Dr. Robert Butler, a gerontologist and geriatric psychiatrist; founder and president of the International Longevity Center and author of “Why Survive? Being Old in America” contributed to a wonderful article written for CBS. “As you get older, there is a tendency to become less active. As a result, you lose muscle mass and the metabolism slows down, he explains. But if you remain active and maintain your muscle mass, your metabolism will not slow down much. What does change are dietary needs as people age, he says. So if you are a postmenopausal woman, or a man over 50, Dr. Butler suggests cutting back on iron supplements. Iron can be dangerous because it accumulates in the heart and causes heart trouble.
So he suggests in addition to having discipline, aim to eat 5-7 servings of fruits and vegetables, lots of fiber to avoid any bowel problems. Obviously the body will undergo physical changes like skin elasticity, a decrease in muscle mass if you become inactive. But if we stay fit and exercise body and mind, Dr. Butler says we are certainly able to stay in shape.
Aerobics: You should engage in real physical activity where you are sweating at least three times a week.
Muscle Strengthening: Building strong muscles will keep your metabolism up (muscles burn more calories than fat) and help support your skeleton, keep your bones/back aligned properly.
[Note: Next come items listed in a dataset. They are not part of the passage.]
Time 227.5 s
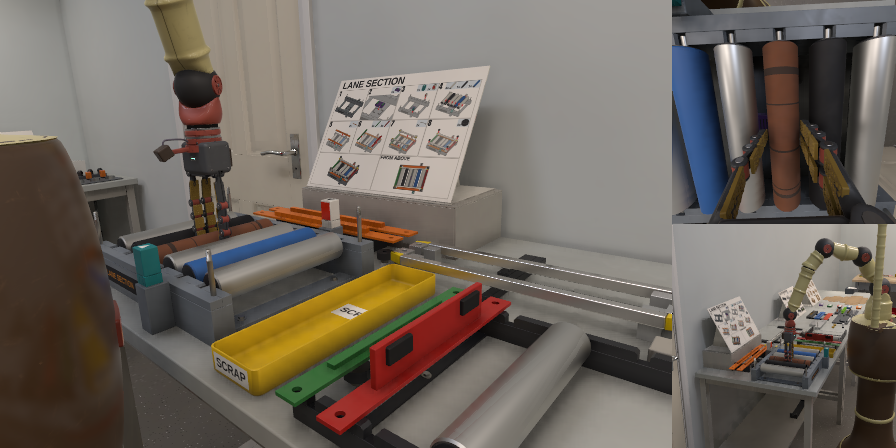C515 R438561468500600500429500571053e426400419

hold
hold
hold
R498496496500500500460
Also helps keep your body balanced (see 4).
Stretching/ Flexibility:If you don't stretch your muscles, your body can become tight and rigid, making it more painful and difficult to do ordinary activities like putting on shoes and reaching for things on shelves. You can increase your flexibility by doing a series of stretches a few times a week. When you get up, you should do a few stretches, like lie on the floor and reach as far as you can in all directions, move your legs from side to side, do the mad cat position (arch your back), put your hands on the side of the doors and lean into the opening. You can also do those typical runner's stretches like stretching your hamstring and quadriceps. You should hold each stretch for at least 30 seconds; don't rock back and forth.
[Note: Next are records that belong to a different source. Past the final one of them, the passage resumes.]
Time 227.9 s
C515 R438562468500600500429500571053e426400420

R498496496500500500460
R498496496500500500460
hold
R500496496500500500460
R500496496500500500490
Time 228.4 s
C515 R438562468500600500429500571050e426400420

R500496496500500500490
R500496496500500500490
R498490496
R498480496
Balance: It is important to do balance-building exercises so that you can react to situations and not fall and break a hip. You can do balance building exercises during the routine course of your day: stand on one leg while you are waiting in line, or go up and down on your toes.
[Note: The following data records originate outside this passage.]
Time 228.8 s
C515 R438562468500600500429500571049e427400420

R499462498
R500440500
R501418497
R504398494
Exercise your brain by doing acrostics, crossword puzzles, or studying a language.
There are some sports that are better for you than others as you age, says Dr. Butler. For example, it's better to be a fast walker than a runner as you age (after 50) because you do less damage to your knees and ankles. A good fast walk can give you the same health advantages, he says.
Swimming gives you a good low-impact aerobic workout, but it doesn't build bone density because your feet are not hitting the ground. You need gravity fighting activity to build bone density. The pull of gravity helps the bones build density, and it is important to have dense bones as you age so that you don't get osteoporosis, or bone thinning, which is a particular problem for women as they age. About 15 percent of the osteoporosis cases are also men; 85 percent of osteoporosis cases are women because women have lighter bones to begin, Dr. Butler says.
“The good news is that even if a person has had a sedentary life, it is never too late to exercise. Gradually, a person can get back in shape.”